The two work very quickly. The hit she wrote for Rihanna, "Diamonds," was reportedly written in 14 minutes. Sia says "Chandelier" took a little longer.
"I mean, 'Chandelier' took like four minutes to write the chords, then like 12-15 minutes to write the lyrics," Sia says. "Probably 10 or 15 minutes to cut the vocals."
"So, an hour for a hit?" I ask her. "Prob, yeah," she replies nonchalantly, not showing off, just stating facts.
Sia says a lot of pop songs follow certain formulas, contain certain universal themes. There's "victim to victory."
"The 'victim to victory' theory," she says, "is that, if you listen to the radio, a large percentage of the hits are ... about victim to victory, like 'I'm having a terrible time.' And then the pre-chrous is 'I don't know what's gonna happen next.' And the chorus is, 'Now I'm brilliant, and everything is great, because something happened to make it great.' "
There's also the party-time song.
"Then," she says, "there are songs like, 'Live like tomorrow doesn't exist.' About 50 percent of the songs on the radio are like, 'Live like tomorrow doesn't exist. Like it's my birthday. Like it's the last day of my life.' " ... Such a large percentage of pop music is really about party time."
If you look back through her catalog, it's safe to say she's written both.
Sia doesn't actually read music, and says she barely can crank out a chord or two on the piano. So, a lot of times, Kurstin will start playing, and Sia will just scat until words take shape. She did that, during the interview, to show how she writes songs. She ended up with the start of a song she says she'll name "Invincible."
"I wrote an 'Invincible' song with someone else," she says after spitting out a new chorus. "But nobody's cutting it, so I'm going to lift that."
When Sia writes for other people, she says, it's less about making a hit and more like a therapy session. Before she starts writing, she'll have the singer come in and talk about whatever they're going through. When she wrote with Christina Aguilera, they talked about divorce. When Sia wrote with Lea Michele, they talked about each of them having a boyfriend who died. In 1997, Sia's boyfriend was fatally hit by a taxi. Back then, her therapy was drugs and alcohol, but over time, Alcoholics Anonymous helped her cope. It has also helped her songwriting.
"I can sit while people cry," she says. "I can stand when someone's angry. Like, I don't know. I'm fine around other people's feelings. It doesn't make me nervous or anxious. Probably because of the program. If you're in an AA meeting, people are sharing. Sometimes there's crying. Sometimes there's feeling. And we're just witnessing it."
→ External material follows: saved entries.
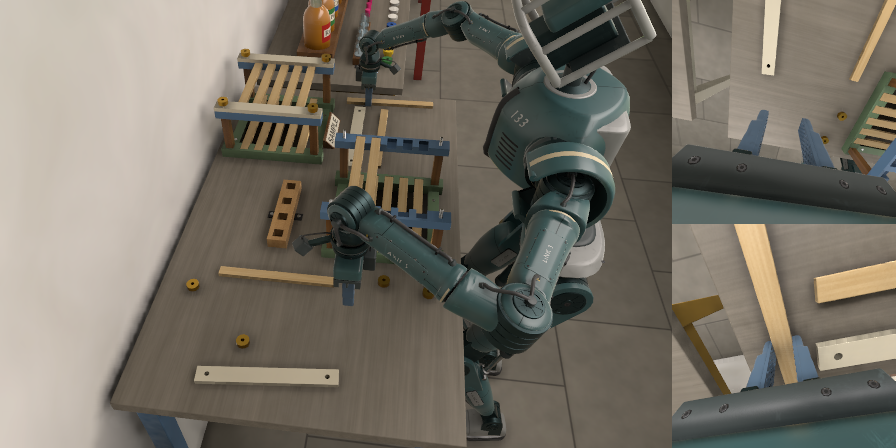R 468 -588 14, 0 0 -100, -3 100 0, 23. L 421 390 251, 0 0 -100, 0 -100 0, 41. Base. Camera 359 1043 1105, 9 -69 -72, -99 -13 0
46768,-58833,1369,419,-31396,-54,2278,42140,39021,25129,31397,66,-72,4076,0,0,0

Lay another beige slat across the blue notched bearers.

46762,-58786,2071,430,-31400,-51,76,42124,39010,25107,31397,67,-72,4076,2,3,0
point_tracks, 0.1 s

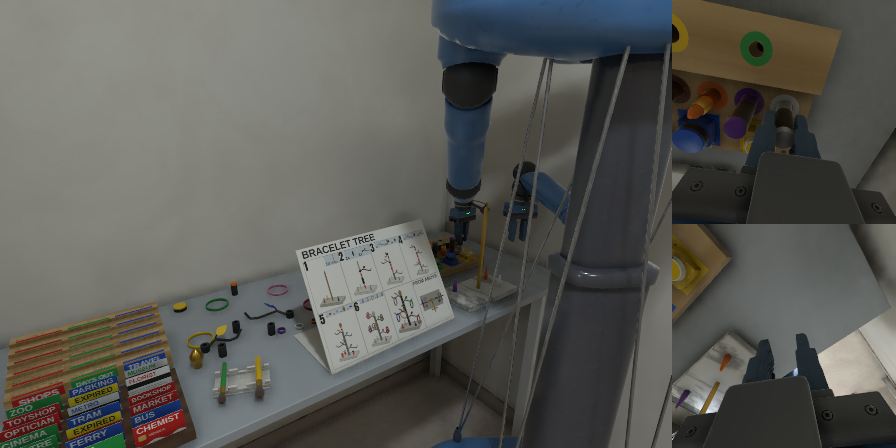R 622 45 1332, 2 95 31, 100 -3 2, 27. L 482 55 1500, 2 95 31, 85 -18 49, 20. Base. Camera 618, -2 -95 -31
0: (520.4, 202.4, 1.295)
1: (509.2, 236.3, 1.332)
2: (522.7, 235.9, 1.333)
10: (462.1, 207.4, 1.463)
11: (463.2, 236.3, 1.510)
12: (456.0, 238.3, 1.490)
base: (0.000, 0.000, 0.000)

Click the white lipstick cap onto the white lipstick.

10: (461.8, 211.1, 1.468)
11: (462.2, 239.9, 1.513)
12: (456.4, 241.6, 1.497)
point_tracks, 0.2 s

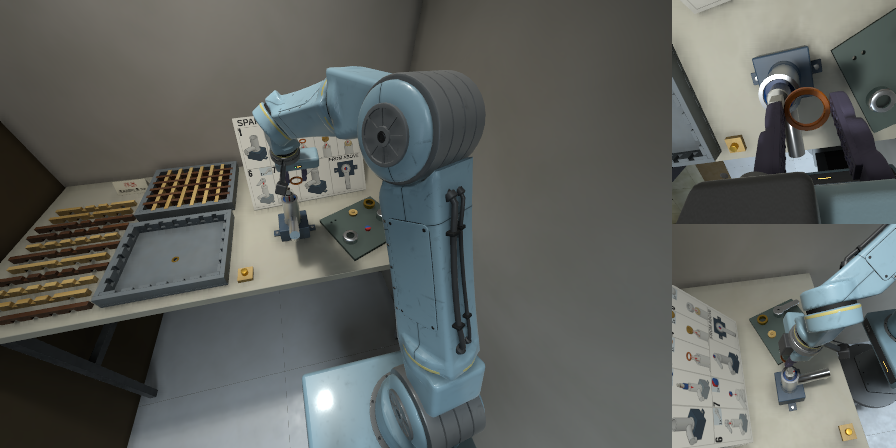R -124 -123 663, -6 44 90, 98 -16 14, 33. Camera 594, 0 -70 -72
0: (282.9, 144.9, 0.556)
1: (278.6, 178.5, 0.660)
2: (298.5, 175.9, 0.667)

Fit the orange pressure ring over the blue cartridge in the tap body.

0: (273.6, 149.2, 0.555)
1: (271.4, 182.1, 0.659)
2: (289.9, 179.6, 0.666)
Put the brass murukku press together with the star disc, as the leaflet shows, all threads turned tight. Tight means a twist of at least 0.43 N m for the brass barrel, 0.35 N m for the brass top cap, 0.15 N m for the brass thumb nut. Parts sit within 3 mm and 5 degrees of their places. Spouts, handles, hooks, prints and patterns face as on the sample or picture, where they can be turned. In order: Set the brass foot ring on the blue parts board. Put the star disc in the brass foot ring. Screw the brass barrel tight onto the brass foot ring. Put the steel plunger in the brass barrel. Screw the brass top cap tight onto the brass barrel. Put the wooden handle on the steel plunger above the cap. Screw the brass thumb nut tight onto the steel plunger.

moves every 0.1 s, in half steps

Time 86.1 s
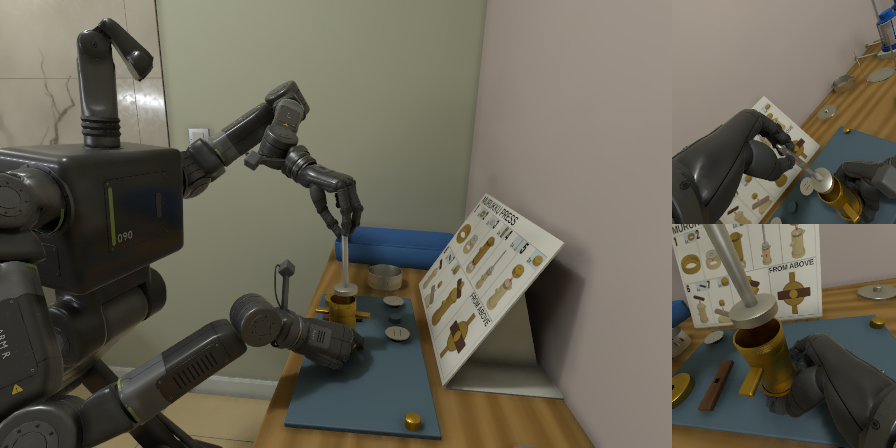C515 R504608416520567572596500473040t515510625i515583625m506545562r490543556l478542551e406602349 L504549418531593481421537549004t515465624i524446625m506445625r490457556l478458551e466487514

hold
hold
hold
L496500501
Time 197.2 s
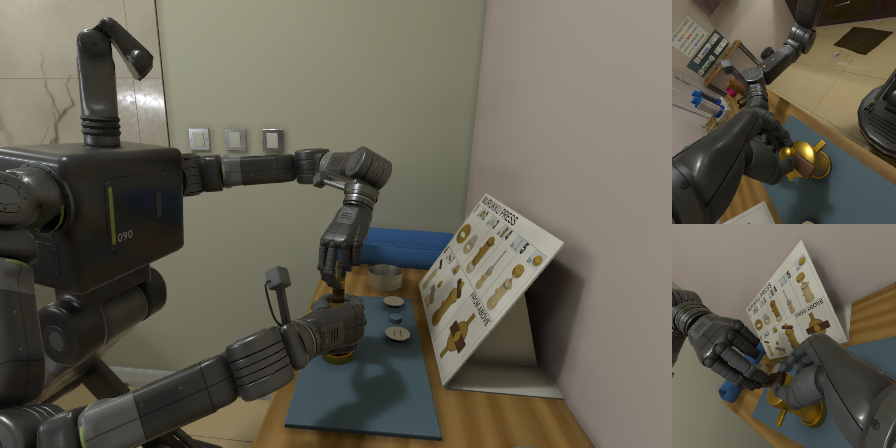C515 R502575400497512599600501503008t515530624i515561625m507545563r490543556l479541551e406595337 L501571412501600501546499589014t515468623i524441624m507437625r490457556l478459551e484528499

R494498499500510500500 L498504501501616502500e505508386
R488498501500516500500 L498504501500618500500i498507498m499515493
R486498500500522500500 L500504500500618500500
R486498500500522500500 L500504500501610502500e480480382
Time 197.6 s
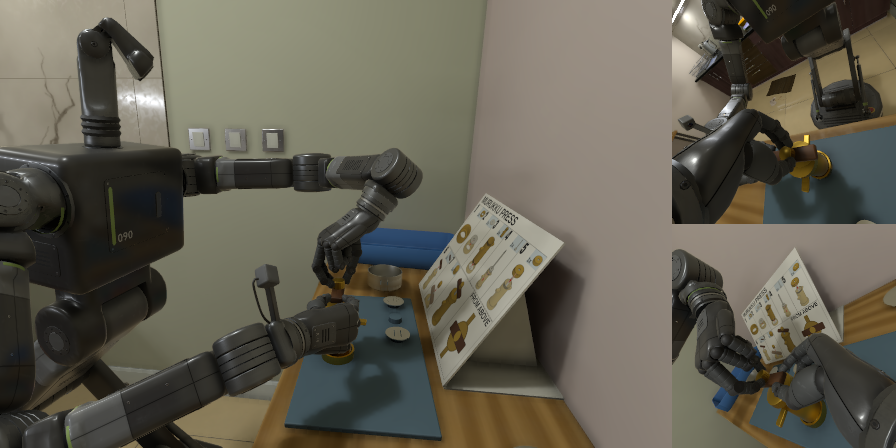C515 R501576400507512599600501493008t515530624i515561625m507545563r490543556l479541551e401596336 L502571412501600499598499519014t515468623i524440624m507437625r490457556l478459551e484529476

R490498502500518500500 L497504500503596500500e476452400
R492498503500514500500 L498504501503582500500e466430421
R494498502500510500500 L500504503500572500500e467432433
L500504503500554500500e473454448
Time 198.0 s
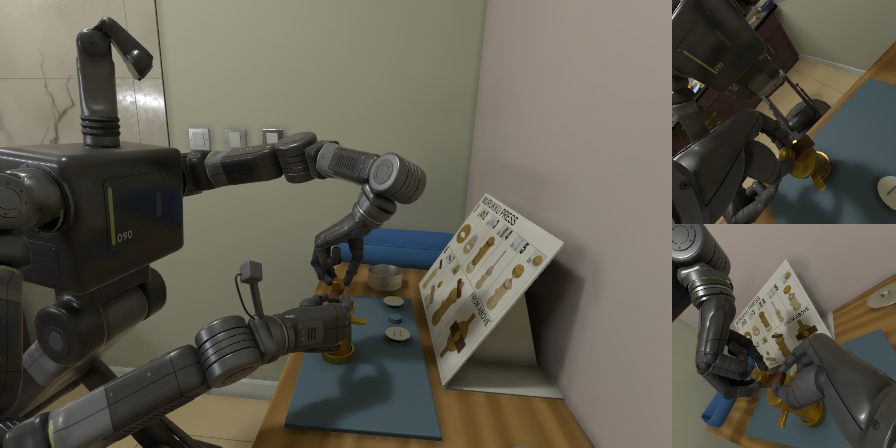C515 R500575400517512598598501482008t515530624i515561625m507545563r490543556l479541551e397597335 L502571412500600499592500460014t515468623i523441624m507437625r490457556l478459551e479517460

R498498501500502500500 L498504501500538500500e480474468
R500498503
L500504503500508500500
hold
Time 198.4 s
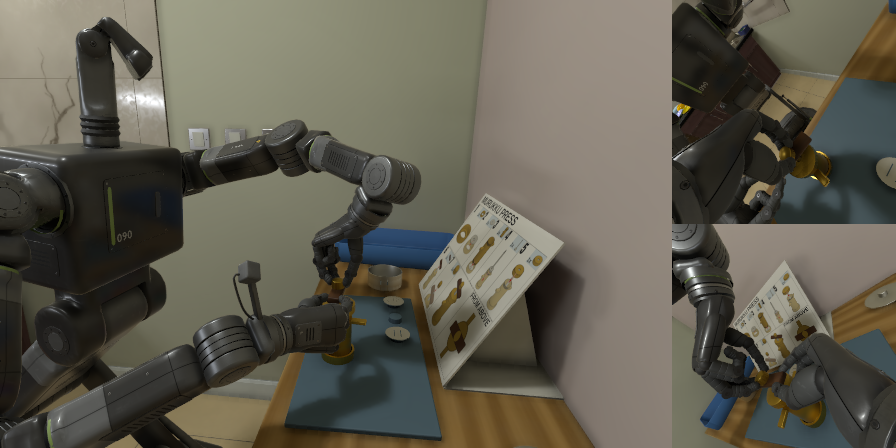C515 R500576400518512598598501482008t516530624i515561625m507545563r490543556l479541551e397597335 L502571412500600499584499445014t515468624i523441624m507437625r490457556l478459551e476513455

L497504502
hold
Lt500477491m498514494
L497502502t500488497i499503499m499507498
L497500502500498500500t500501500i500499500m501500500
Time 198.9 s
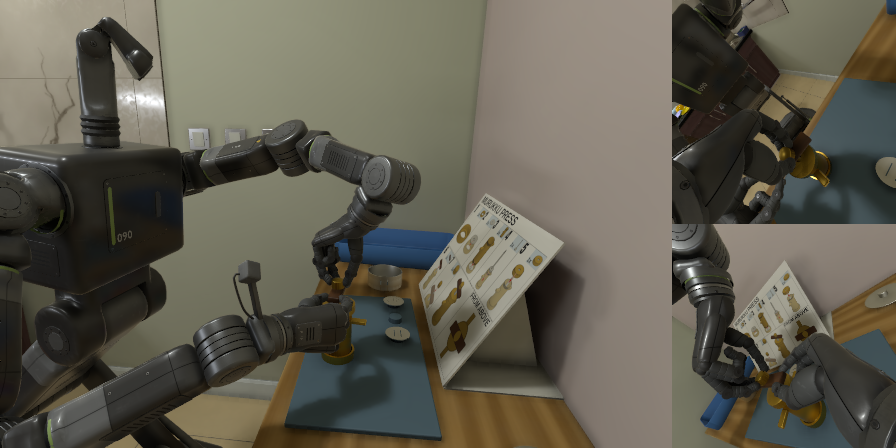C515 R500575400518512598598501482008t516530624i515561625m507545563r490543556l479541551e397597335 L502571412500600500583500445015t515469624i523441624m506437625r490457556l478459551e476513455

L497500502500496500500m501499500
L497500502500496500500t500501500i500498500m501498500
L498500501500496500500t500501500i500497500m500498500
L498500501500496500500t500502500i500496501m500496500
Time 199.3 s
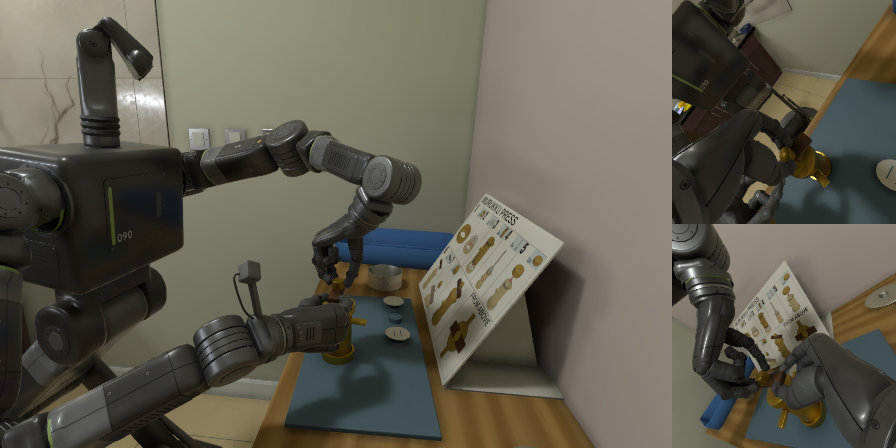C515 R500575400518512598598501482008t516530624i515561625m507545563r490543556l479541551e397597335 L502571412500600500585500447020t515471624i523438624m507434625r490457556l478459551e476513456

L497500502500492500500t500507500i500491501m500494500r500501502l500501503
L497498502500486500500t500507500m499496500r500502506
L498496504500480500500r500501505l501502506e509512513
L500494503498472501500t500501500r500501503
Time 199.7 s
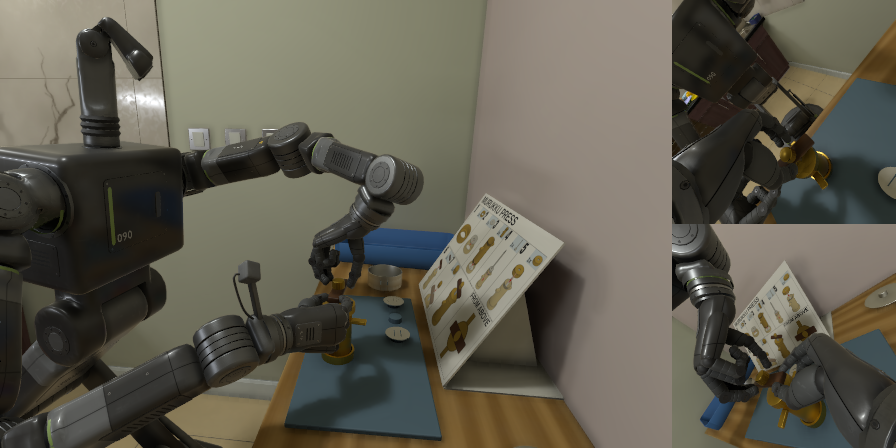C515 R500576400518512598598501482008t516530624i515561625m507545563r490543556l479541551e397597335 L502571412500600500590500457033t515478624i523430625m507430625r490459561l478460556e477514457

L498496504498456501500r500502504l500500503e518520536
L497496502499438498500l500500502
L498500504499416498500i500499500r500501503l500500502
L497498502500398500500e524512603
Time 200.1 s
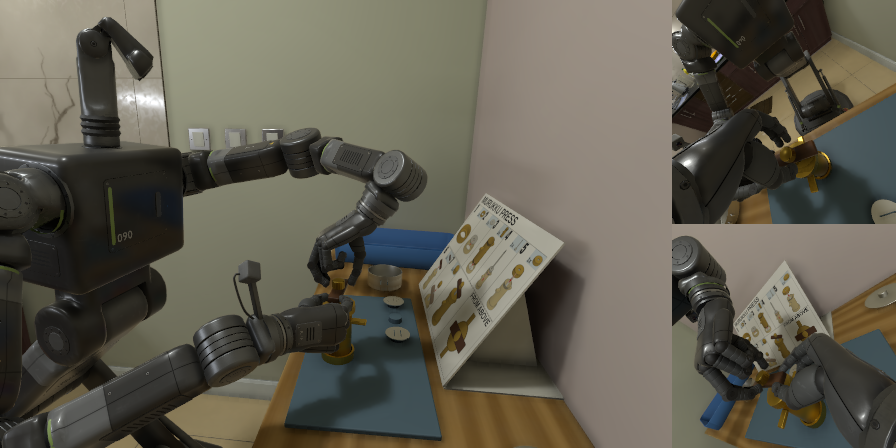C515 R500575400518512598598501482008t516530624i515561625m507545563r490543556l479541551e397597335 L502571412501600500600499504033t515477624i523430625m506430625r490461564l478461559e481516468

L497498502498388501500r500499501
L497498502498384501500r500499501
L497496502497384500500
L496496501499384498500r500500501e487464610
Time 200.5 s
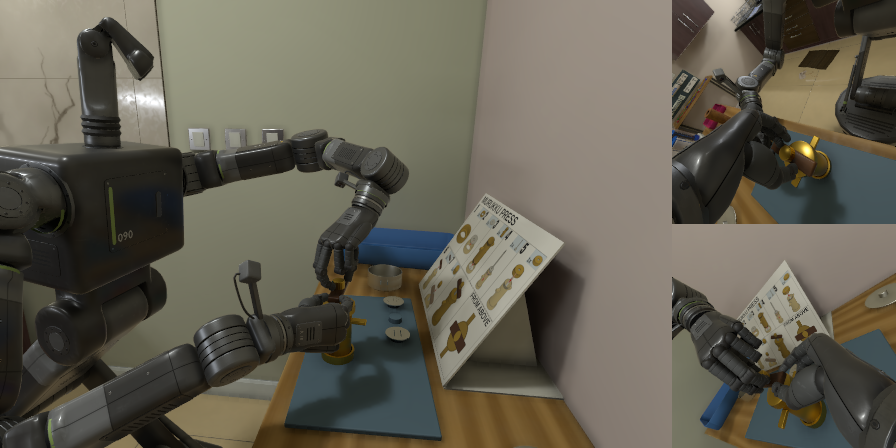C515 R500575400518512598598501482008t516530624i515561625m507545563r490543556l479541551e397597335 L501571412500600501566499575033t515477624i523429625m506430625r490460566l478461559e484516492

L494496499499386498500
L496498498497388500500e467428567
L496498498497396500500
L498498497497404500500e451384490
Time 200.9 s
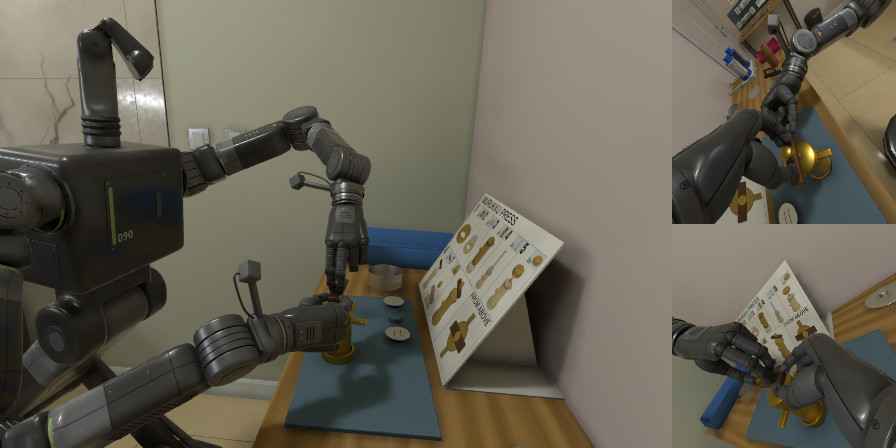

That is perhaps the best way to think of Sia's music. Some of them may be pop hits, but they've got layers. Her songs are bearing witness to a lot. And they are supporting, for now at least, a career that doesn't require the singer to be traditionally famous. She doesn't have to show her face. She doesn't have to go on tour. She doesn't have to be as big a deal as the pop icons she now writes for.
"I don't need to promote this album at all," she says, "because I make enough money to live nicely from all my pop songwriting."
As the interview comes to an end, Sia shows me her blonde bob wigs. She pours at least a half-dozen out of a plastic bag onto the floor, while she thinks out loud about what exactly she wants out of her career.
"I'm trying to have a good life," she says as we look at the wigs, which symbolize her fame and what she's doing to escape that fame, all at once. "Basically, my plan is to enjoy what I have."